AircraftConfig (the Context channel)

Field Purpose
mass_kg Current aircraft mass; used by the CG-out-of-limits envelope node.
mtow_kg Maximum takeoff weight; reference for CG margins.
stall_margin Stall-margin multiplier; used by the stall-risk envelope node to scale the lower airspeed band.
service_ceiling_m Service ceiling; used by the traffic-conflict envelope node to dampen traffic density at high altitude.

Run it

cargo run -p avionics_examples --example flight_envelope_monitor

Sample output (truncated):

=== Flight Envelope Monitor — Stateful Three-Stage Pipeline ===

--- Nominal ---
  result: verdict=Nominal  (risk=0.098)
  state.estimate:   [175.0, 12500.0, 2.0, 0.0]
  state.covariance: [0.8, 0.8, 0.8, 0.8]
  state.risk:       0.098
  EffectLog:
    sensor.airspeed: health=0.938
    sensor.altitude: health=1.000
    sensor.attitude: health=1.000
    sensor.vsi: health=1.000
    sensor.fuel_flow: health=1.000
    stage2.health_fold: risk += 0.062 (health=0.938)
    stage2.kalman: covariance updated (one-iteration scalar)
    stage2.estimate: state.estimate written
    envelope.stall: risk += 0.006
    envelope.terrain: risk += 0.000
    envelope.icing: risk += 0.030
    envelope.traffic: risk += 0.000
    envelope.overspeed: risk += 0.000
    ...

--- Failing sensor ---
  result: ERROR — CausalityError(Custom("sensor.airspeed: hardware fault — sensor lost"))
  state.estimate:   [0.0, 0.0, 0.0, 0.0]
  state.covariance: [0.0, 0.0, 0.0, 0.0]far
  state.risk:       0.000
  EffectLog:
    Causaloid 0: Incoming effect: Value(SensorReading { ... })

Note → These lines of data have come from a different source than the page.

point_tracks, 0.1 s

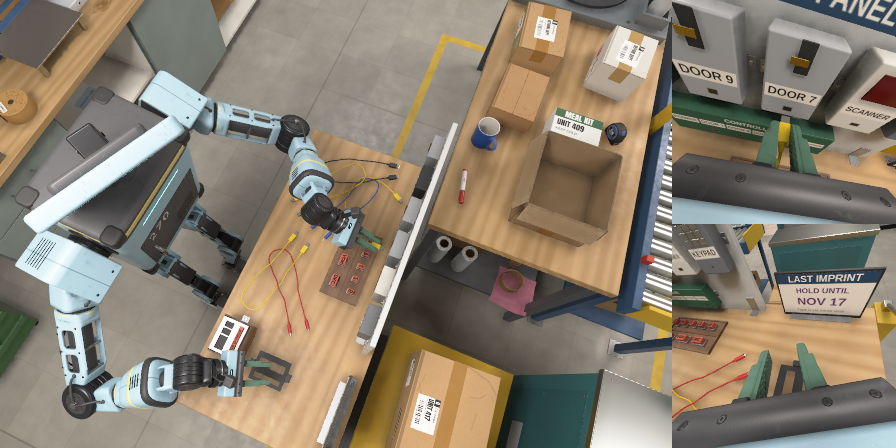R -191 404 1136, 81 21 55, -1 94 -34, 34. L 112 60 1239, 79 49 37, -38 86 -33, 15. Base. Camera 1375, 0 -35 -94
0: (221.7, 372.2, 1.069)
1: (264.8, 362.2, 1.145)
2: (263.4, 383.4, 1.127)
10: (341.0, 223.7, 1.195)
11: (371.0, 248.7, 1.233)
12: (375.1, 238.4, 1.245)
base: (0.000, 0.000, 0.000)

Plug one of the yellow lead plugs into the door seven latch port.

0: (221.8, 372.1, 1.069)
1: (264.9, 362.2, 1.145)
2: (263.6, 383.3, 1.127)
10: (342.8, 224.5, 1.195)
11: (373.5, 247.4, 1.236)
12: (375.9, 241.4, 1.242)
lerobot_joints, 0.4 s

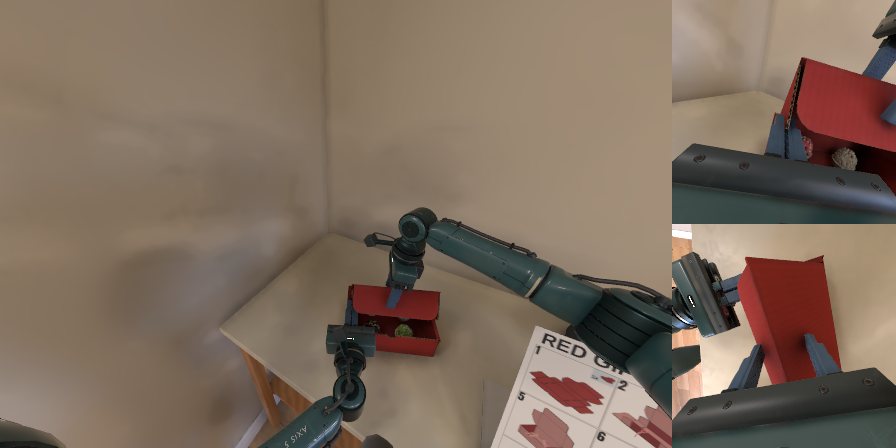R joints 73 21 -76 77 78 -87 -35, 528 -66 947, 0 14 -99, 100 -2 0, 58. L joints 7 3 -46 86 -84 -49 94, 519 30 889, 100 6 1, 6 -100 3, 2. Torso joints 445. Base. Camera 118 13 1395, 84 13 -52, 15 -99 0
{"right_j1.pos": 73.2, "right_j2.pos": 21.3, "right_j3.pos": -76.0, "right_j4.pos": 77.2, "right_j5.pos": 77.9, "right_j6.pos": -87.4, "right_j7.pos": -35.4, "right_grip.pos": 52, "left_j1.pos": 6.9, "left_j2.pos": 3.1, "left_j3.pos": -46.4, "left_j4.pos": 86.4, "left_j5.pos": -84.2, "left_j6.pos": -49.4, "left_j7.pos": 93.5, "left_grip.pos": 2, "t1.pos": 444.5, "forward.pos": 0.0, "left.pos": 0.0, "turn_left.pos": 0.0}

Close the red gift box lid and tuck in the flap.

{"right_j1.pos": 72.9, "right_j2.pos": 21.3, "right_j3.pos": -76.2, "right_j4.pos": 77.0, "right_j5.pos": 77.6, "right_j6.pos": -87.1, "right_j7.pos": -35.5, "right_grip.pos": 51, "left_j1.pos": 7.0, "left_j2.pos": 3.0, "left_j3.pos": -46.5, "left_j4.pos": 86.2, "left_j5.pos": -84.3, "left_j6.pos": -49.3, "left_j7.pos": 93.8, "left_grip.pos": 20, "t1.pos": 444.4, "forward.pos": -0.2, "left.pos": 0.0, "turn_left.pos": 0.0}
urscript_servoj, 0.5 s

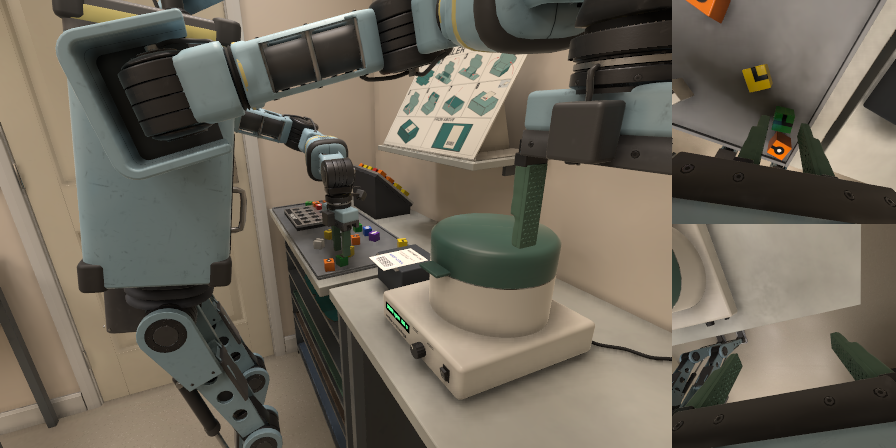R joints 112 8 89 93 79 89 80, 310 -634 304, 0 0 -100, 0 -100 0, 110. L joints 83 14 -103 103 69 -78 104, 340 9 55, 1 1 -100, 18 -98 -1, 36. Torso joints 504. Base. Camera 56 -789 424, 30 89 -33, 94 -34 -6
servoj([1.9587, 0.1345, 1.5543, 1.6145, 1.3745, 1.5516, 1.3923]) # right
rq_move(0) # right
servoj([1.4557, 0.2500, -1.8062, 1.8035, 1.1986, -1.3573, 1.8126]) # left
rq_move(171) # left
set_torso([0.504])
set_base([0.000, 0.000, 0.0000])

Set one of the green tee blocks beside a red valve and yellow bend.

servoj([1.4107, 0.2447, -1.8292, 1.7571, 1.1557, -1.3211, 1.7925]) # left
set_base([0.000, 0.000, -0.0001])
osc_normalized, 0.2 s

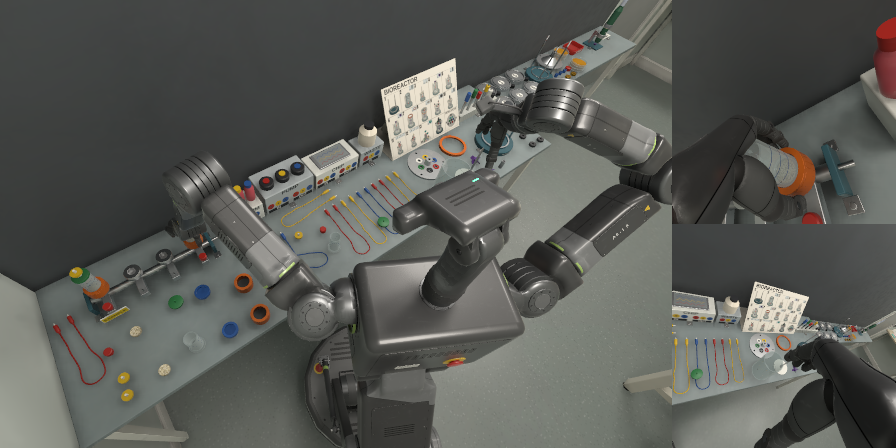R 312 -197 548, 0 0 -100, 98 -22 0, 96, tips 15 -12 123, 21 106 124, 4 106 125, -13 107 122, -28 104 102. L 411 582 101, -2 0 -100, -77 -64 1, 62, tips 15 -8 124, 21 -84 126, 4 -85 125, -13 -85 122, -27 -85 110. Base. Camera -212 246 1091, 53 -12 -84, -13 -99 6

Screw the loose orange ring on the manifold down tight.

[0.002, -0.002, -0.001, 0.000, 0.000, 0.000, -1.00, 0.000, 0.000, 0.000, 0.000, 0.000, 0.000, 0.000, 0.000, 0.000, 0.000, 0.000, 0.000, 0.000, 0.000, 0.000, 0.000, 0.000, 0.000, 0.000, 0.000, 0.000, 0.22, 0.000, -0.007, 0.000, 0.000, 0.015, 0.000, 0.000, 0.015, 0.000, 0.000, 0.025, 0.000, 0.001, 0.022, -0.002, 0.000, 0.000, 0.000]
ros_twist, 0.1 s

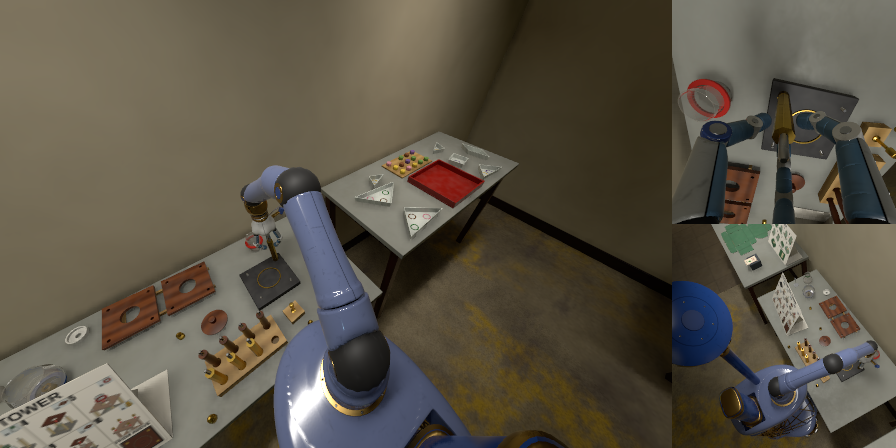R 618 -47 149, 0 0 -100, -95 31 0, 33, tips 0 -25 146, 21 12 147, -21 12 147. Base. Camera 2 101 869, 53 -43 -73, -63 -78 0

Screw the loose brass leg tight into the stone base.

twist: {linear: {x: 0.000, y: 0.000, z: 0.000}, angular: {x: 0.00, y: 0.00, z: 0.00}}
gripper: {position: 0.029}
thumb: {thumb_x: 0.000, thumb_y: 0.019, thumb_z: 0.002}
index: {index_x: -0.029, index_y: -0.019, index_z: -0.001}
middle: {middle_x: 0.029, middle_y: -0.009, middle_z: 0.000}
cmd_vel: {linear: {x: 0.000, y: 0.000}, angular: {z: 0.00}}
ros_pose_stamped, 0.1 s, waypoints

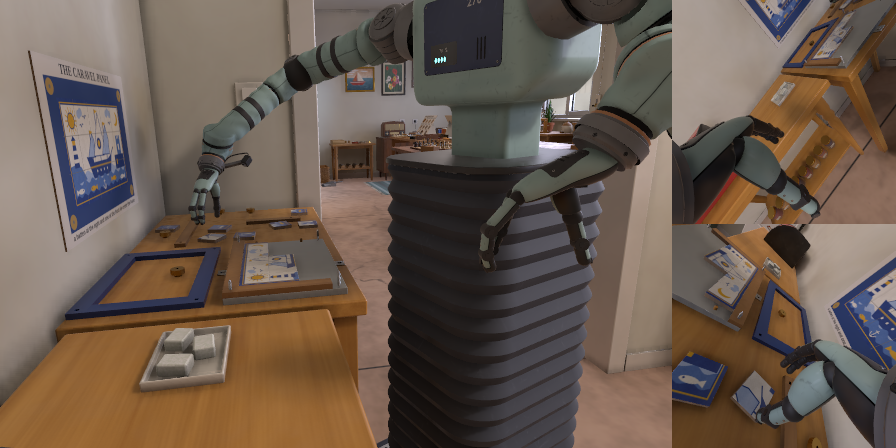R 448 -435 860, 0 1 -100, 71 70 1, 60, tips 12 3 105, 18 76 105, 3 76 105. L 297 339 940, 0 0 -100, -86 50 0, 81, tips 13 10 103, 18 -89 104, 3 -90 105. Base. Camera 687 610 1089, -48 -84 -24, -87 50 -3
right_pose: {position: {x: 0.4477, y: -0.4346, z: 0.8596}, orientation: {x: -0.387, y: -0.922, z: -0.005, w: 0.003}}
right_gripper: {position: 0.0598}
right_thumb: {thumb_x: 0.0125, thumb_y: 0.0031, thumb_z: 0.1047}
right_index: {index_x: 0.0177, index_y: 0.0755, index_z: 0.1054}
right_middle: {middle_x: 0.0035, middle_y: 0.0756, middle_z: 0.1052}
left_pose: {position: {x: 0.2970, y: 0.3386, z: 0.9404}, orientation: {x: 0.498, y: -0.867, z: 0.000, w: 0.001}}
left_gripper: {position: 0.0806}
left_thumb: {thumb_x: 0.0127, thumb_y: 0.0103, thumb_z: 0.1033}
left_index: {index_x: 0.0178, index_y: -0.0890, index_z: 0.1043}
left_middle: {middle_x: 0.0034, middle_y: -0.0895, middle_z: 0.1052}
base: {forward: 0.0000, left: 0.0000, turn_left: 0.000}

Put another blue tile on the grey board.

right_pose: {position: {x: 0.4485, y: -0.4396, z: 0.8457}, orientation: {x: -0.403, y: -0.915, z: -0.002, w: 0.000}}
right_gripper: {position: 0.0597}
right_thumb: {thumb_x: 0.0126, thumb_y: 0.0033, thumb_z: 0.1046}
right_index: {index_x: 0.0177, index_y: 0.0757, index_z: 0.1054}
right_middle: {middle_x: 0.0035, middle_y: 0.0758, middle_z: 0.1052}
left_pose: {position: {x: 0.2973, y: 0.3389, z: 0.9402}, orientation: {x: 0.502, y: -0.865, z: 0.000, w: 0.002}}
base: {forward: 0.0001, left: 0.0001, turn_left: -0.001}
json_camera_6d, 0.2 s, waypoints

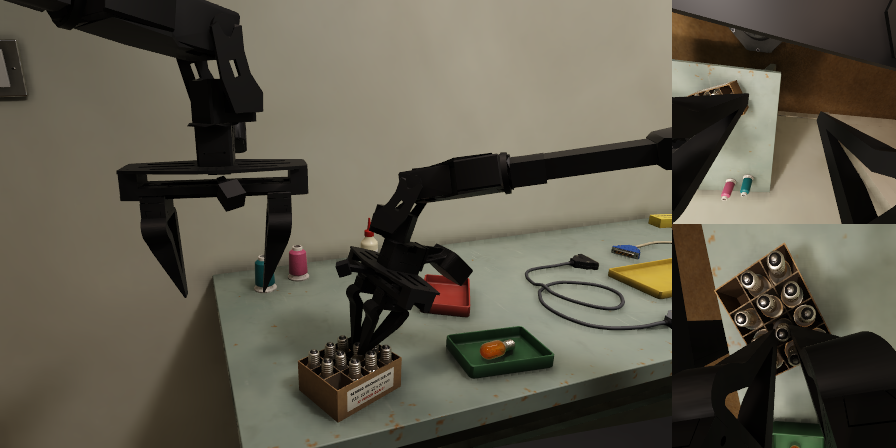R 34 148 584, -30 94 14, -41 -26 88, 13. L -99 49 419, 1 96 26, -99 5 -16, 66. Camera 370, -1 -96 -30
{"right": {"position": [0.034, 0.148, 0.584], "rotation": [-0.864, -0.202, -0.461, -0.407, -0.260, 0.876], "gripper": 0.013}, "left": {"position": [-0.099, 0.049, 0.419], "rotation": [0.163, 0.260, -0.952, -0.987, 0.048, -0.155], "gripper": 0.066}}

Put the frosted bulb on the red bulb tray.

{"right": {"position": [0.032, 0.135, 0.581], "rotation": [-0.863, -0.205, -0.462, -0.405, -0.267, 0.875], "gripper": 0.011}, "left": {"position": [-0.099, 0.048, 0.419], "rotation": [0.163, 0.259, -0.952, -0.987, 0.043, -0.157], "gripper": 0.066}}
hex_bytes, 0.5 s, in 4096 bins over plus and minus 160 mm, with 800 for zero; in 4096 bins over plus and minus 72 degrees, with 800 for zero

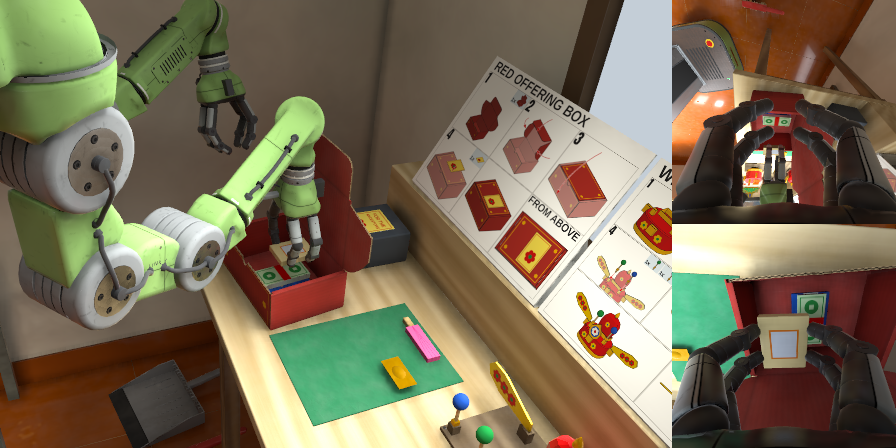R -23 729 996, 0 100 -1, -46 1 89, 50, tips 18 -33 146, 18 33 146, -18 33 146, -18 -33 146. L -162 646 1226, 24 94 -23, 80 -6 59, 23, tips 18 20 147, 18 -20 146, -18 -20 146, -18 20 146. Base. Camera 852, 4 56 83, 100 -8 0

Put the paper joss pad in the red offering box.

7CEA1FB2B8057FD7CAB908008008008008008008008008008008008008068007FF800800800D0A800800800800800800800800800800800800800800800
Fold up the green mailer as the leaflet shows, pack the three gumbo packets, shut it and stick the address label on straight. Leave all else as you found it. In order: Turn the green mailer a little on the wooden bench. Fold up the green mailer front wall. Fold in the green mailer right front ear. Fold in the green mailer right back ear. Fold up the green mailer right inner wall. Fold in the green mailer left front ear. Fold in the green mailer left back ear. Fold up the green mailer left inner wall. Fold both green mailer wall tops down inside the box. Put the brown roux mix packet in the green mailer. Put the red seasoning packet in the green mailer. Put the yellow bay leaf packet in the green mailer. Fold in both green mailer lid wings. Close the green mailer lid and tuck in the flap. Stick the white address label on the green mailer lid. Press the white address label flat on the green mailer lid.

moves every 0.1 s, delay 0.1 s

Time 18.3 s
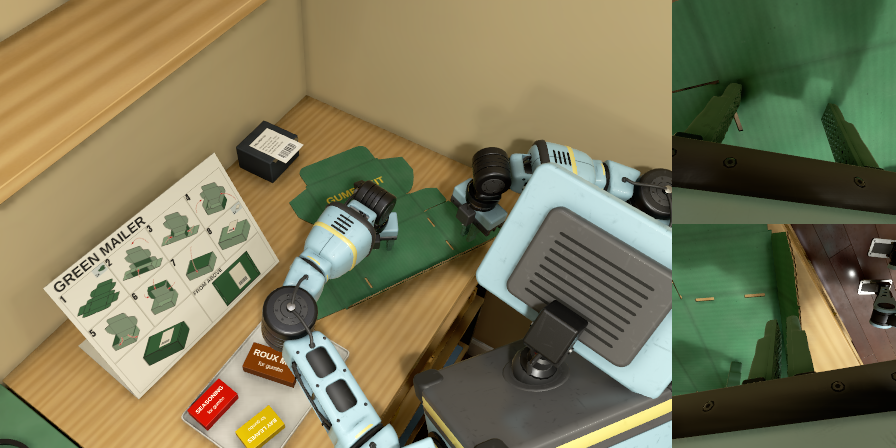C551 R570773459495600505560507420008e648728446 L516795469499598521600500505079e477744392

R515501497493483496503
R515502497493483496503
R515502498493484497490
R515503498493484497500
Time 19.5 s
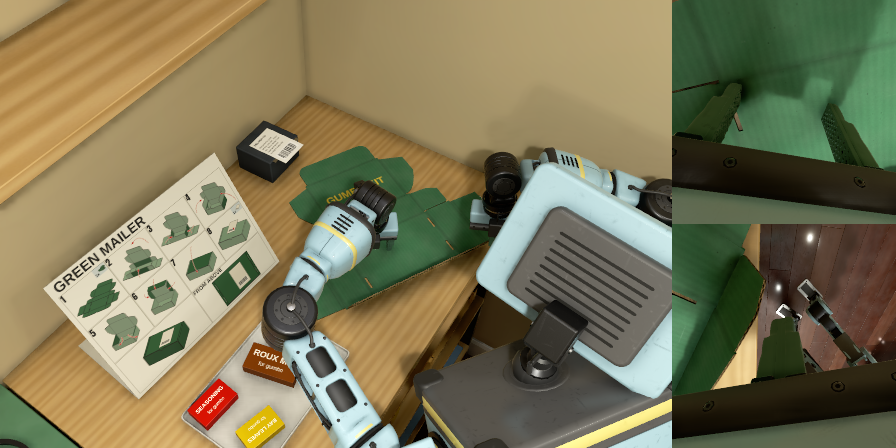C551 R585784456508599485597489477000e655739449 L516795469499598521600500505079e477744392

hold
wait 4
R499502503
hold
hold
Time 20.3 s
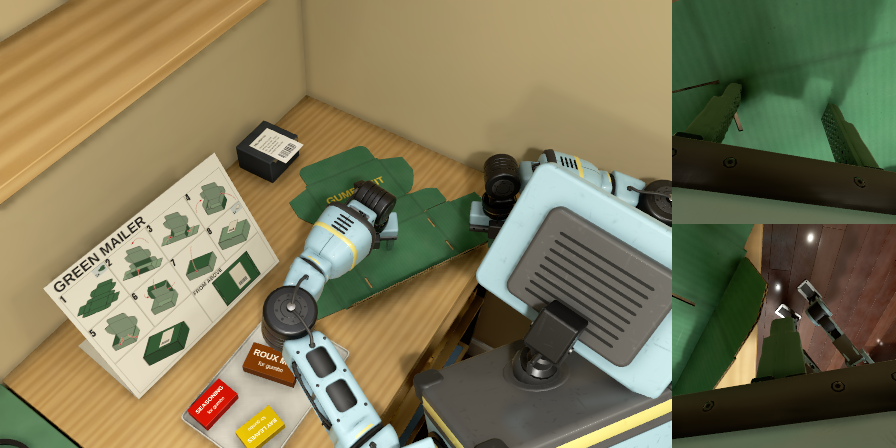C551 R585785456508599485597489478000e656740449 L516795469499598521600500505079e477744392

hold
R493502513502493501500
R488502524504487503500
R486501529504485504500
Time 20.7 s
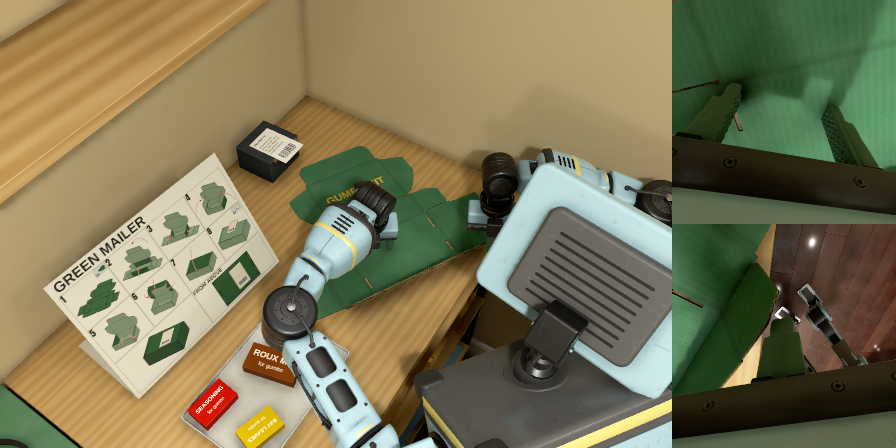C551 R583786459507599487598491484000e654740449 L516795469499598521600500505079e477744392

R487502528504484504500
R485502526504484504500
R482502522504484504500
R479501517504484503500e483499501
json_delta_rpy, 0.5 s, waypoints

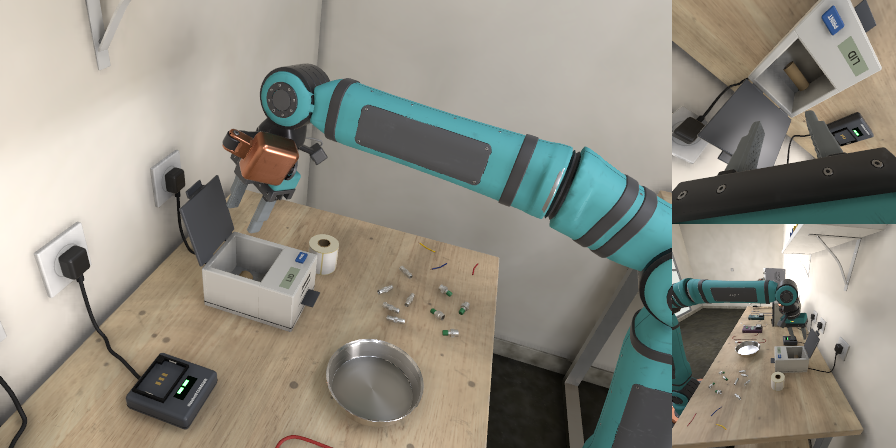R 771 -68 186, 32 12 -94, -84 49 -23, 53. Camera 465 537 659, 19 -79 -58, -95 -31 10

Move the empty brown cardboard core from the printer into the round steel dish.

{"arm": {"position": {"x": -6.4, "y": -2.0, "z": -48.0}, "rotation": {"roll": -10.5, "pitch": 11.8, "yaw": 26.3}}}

Both scenarios exit with status 0. The failing-sensor scenario surfaces its error through stdout, demonstrating that the bind-chain and the envelope graph do not execute after the airspeed sensor's closure errors out — the State channel reflects the moment-of-failure state (FlightState::default()) and the EffectLog contains only entries produced before and including the failing stage.

Notes

  • The Kalman step is illustrative only — a one-iteration scalar update on a diagonal covariance with fixed measurement noise. For a more developed filter pattern, see magnav, which implements a causal particle filter for magnetic navigation.
  • The six envelope nodes use fixed analytical pressure functions to derive each node's risk increment. A production implementation would replace these with calibrated probabilistic models, sensor-fused uncertainty estimates, configuration-aware tuning, and per-aircraft-type envelope tables.
  • Not certified avionics. No DAL classification, no redundancy management, no latency analysis, no fault-containment partitioning. For certification-context references see DO-178C, DO-254, ARP4754A, and ARP4761A.
  • This example is purely additive in the examples tree; no library crate is modified. It depends only on workspace-internal path dependencies on deep_causality and deep_causality_core.